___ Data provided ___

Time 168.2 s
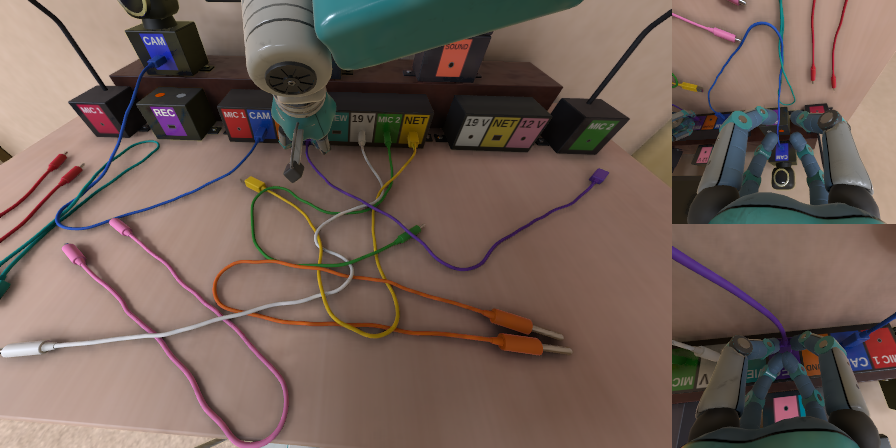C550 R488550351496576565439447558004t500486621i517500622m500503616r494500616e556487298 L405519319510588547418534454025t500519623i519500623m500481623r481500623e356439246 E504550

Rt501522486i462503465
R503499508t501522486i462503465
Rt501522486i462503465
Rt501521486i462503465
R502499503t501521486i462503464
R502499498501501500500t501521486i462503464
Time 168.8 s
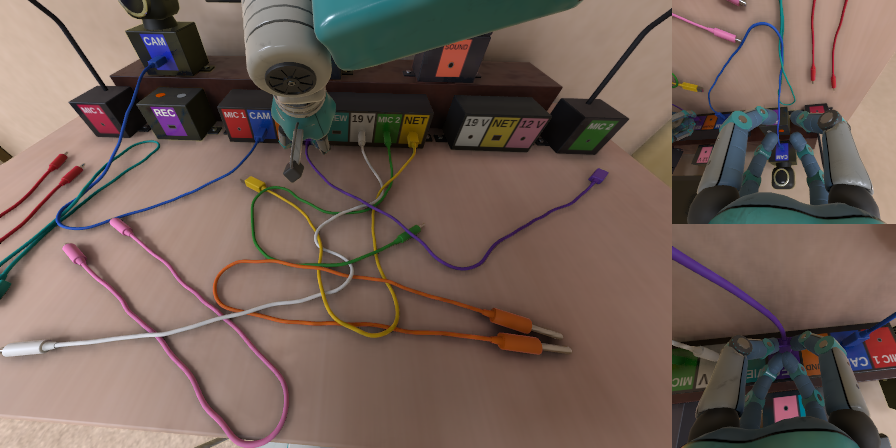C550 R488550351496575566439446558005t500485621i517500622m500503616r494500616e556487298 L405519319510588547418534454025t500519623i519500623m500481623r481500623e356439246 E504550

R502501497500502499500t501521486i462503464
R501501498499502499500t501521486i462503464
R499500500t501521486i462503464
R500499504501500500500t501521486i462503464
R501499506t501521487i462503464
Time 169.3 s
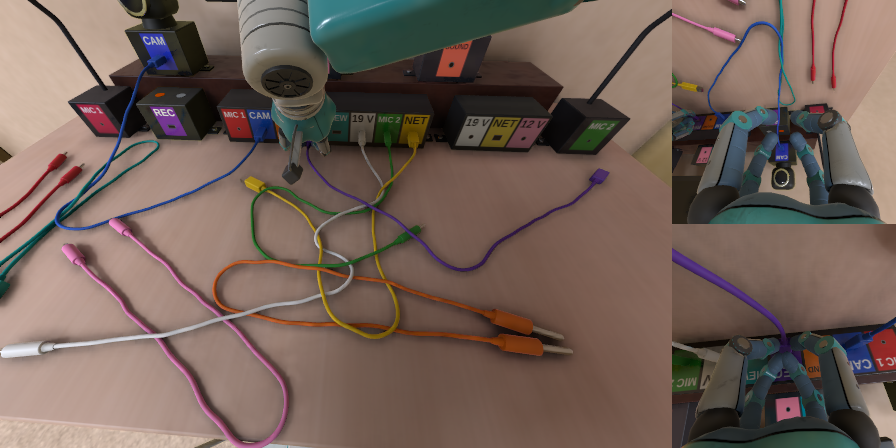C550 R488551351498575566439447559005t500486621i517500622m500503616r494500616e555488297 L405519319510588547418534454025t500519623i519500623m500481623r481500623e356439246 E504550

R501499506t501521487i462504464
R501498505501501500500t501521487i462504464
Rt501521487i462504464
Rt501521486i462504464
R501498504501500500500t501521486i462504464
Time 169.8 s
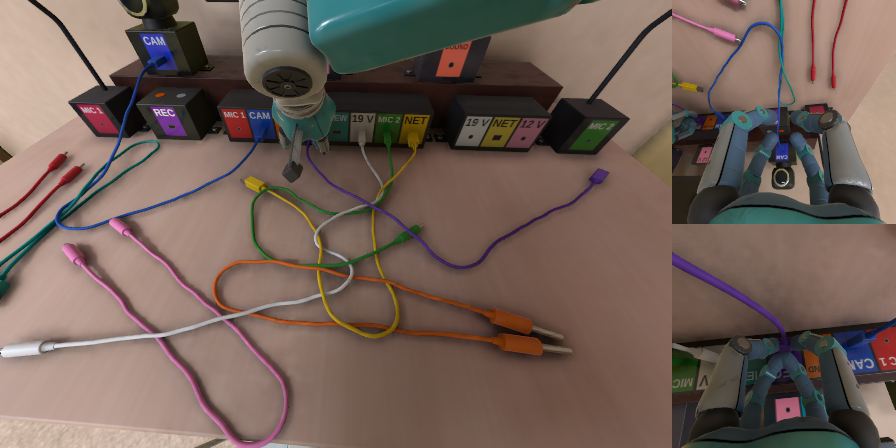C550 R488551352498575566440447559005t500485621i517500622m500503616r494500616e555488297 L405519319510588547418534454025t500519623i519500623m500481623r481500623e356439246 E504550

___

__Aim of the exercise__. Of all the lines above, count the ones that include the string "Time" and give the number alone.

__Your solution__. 4